Spencer Ackerman on why McChrystal wants control of Special Forces in Afghanistan « Later On
Pingback posted April 5, 2010 @ 12:48 pm

[...] in Afghanistan War, Daily life, Military, Obama administration at 9:48 am by LeisureGuy Spencer Ackerman in the Washington Independent: In February, U.S. Special Operations Forces raided a house in Gardez, in the eastern district of [...]


jporter10
Comment posted April 5, 2010 @ 3:31 pm

My comment is on two men and three women being murdered by UN forces. This is another reason for American soldiers to get out of Afghanistan now. I mean within 30 days, men and equipment with an apology to Afghanistan civilians for being sent to their country to ruin it culturally, morally and economically. Send the troops home now, now, now!


strangely_enough
Comment posted April 5, 2010 @ 4:05 pm

Considering:

The militants weren’t militants, they were loyal government officials. The women, according to dozens of interviews with witnesses at the scene, were killed by the raiders. Two of them were pregnant, one was engaged to be married.

That “hearts and minds” thing sounds like another casualty.


There Was A Very Heavy Fog Of War Today « Around The Sphere
Pingback posted April 5, 2010 @ 5:11 pm

[...] overall effort. Or perhaps they can be prevented through technical measures; as Spencer Ackerman points out, General Stanley McChrystal has curtailed night-time raids and taken closer personal control over [...]


dcrowe
Comment posted April 5, 2010 @ 5:10 pm

Re: being bound and gagged…

If you don't have an undertaker, one ties a piece of cloth or some other binding under the jaw of the dead and around the head to prevent the decay process from popping the jaw open in a scary way. Similar bindings might be used to keep the decay process from doing scary things like causing the corpse to sit up when the muscles go rigid in strange ways.

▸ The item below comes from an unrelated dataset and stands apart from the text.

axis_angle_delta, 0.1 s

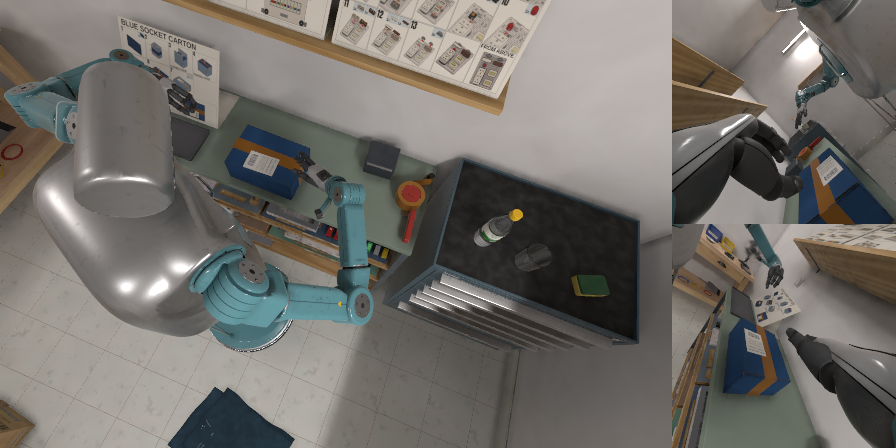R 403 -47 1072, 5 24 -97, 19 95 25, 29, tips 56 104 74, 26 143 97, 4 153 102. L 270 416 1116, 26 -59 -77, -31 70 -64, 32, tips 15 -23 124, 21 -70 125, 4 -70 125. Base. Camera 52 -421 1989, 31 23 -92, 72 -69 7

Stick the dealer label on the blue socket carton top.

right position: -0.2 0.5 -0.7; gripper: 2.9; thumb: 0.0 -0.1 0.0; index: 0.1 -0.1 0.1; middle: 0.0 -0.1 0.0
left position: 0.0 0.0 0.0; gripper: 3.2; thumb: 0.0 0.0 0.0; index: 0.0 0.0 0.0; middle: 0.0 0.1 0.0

See here for a photo of a jaw binding on the corpses of one of the Gardez victims:
http://www.facebook.com/rethinkafghanistan#!/ph…

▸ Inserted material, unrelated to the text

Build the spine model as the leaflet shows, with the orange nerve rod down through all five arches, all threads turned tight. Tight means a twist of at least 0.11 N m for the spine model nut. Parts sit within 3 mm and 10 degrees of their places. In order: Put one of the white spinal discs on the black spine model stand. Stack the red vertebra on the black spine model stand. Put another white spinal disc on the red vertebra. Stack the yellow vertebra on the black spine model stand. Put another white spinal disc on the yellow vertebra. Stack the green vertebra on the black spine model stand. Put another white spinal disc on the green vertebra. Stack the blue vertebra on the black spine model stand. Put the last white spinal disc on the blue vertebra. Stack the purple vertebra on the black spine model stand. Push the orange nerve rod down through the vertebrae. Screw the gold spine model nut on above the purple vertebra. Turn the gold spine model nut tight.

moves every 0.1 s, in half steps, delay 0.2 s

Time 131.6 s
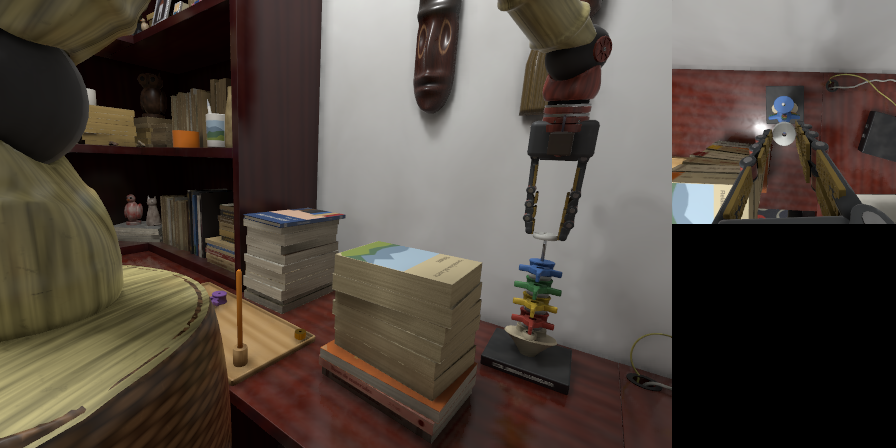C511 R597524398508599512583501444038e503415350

I think you are entirely too easy on McChrystal here, Spencer. First, SOF are were often, but not always, in a goofy command chain relationship with ISAF. No one at ISAF has pointed the finger at JSOC, for example, and ISAF themselves took responsibility for the raid in the latest press release. Further, even if it was undertaken independent of McChrystal's chain of command, the P.R. office that first lied about the women being dead when they got there and being bound/gagged, who attacked journalists for questioning the official story, and who only admitted what happened after getting the crap kicked out of them in the press, were in all cases under McChrystal's command.

This is not a “special forces bad, Team McChrystal good” story.


Home, Office And Your High Of Ambitions
Pingback posted April 5, 2010 @ 9:52 pm

[...] One Vivid, Horrible Reason McChrystal Wants Control of Special … [...]


gdizerega
Comment posted April 6, 2010 @ 12:12 am

I could not agree more.

We should also offer free immigration to any Afghanis who cast their lot with us. And hopefully a number of military careers will be terminated by jail time, although since we are in a country where the powerful and well connected almost never pay for their crimes, I can only hope.